Tragfähiger wäre der Alternativvorschlag aus dem Kreis der Belegschafts-vertreter*innen, einen Tausch der Flügelausrüstung des A330 und A350 mit dem Bau und der Ausrüstung des Flügels des A320 zwischen Bremen und Broughton vorzunehmen. Die Kompetenzen zum Bau des A320-Flügels sind in Bremen vorhanden. Gespart würden damit die Transportkosten der A330- und A350-Flügel von Broughton nach Bremen sowie des A320-Flügels von Broughton nach Hamburg. Die verbleibenden Transportkosten von Bremen nach Hamburg per LKW wären wesentlich günstiger und ökologischer.

Die Verteilung auf die Standorte ist auf die politische Übereinkunft der beteiligten europäischen Staaten mit dem Konzern zurückführen, nach dem jeder Standort mit einem für den Flugzeugbau systemrelevanten Arbeitspaket zur Absicherung der Kernkompetenz an der Fertigungskette ausgestattet werden soll. Das Airbus-Werk in Bremen ist das einzige Werk in Deutschland, das die umfassende Prozesskette Flügelausrüstung-High-Lift anbietet.

Die Airbus Group ist ein Konzern, in dem der französische und der deutsche Staat zu gleichen Teilen die bestimmenden Anteilsinhaber sind. Wir erwarten von der Bundesregierung, keinen Abbau von deutschen Standorten zuzulassen und auf die Absicherung des Standortes Bremen mit einem für den Flug-zeugbau systemrelevanten Arbeitspaket in der Fertigungskette zu bestehen. In allen großen Industrienationen ist der Flugzeugbau von besonderer politischer Bedeutung. Die Aufteilung der Produktion zwischen den Standorten ist politisch verabredet. Wenn diese Verabredung vom Konzern in Frage gestellt wird, ist politisches Handeln notwendig.

Die Bürgerschaft Landtag erwartet daher vom Senat, auch als Anteilseigner, ein entschiedenes Engagement für das Bremer Airbus-Werk und für die Absicherung der systemrelevanten Arbeitspakete und Kompetenzen für das ökoeffiziente Fliegen der Zukunft.

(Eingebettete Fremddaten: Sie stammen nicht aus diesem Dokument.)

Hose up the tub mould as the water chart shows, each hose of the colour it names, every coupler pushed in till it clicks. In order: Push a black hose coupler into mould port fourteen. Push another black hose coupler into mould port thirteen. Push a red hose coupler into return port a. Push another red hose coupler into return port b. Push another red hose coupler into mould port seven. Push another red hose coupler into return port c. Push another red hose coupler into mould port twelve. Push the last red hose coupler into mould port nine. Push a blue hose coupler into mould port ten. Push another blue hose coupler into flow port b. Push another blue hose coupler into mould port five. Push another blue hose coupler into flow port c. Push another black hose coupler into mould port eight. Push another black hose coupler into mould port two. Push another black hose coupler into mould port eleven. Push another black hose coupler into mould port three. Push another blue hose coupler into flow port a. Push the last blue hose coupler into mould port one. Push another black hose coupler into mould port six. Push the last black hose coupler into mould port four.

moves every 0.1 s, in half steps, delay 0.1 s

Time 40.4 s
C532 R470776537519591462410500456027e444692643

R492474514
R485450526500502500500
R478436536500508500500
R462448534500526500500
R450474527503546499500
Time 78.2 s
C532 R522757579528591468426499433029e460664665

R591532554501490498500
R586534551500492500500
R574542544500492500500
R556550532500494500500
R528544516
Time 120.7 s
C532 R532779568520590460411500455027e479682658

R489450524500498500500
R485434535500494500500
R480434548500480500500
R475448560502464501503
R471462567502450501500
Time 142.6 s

Die Bürgerschaft (Landtag) möge beschließen:
1. Die Bürgerschaft (Landtag) steht entschlossen zum Bremer Airbus-Standort und unterstützt alle Anstrengungen, die Forschung und Entwicklung, die Pro-duktion wesentlicher Komponenten und die qualifizierte Beschäftigung vor Ort zu sichern.
2. Die Bürgerschaft (Landtag) fordert den Senat auf, sich auf Bundes- und europäischer Ebene weiterhin für den Verbleib der Flügelausrüstung am Airbus- Standort Bremen einzusetzen. Die „Prozesskette Wing-High-Lift“ ist eine Kernkompetenz der Flugzeugfertigung in der deutschen Luftfahrtindustrie.
3. Die Bürgerschaft (Landtag) fordert die Bundesregierung auf, ihren Einfluss zu nutzen, um für alle deutschen Standorte ein für den Flugzeugbau systemrelevantes Arbeitspaket abzusichern.
4. Die Bürgerschaft (Landtag) stellt fest: Oberste Priorität aller Bemühungen ist es, den Bremer Standort in der Fertigungskette des Flugzeugbaus zu halten und ihn an der Entwicklung des „Flugzeugs von morgen“ zu beteiligen.
5. Die Bürgerschaft (Landtag) sieht das Repair-Geschäft als zukunftsfähiges und der Nachhaltigkeit dienliches weiteres Arbeitsfeld an, es stellt jedoch keinen Ersatz für die Kernkompetenz in der Prozesskette in der Flugzeugproduktion dar.
6. Die Bürgerschaft (Landtag) sieht im Bremer Standort großes Potenzial für die weitere Entwicklung nachhaltiger Zukunftstechnologien in den Feldern „grünes Fliegen“ und Wasserstoff- und Materialforschung. Mit der Verbindung aus Engineering- und Fertigungskompetenz, dem Vorantreiben divisionsübergreifender Synergieeffekte in Zusammenarbeit mit der lokalen Forschungslandschaft und der bestehenden Kompetenzbündelung aus Wirtschaft und Wissenschaft (z.B. im Rahmen des ECOMAT) liegen ideale Voraussetzungen vor, zukunftsweisende Forschung und Entwicklung in Bremen voranzubrin-gen.
7. Die Bürgerschaft (Landtag) fordert den Senat auf, der staatlichen Deputation für Wirtschaft und Arbeit fortlaufend und regelmäßig zu berichten.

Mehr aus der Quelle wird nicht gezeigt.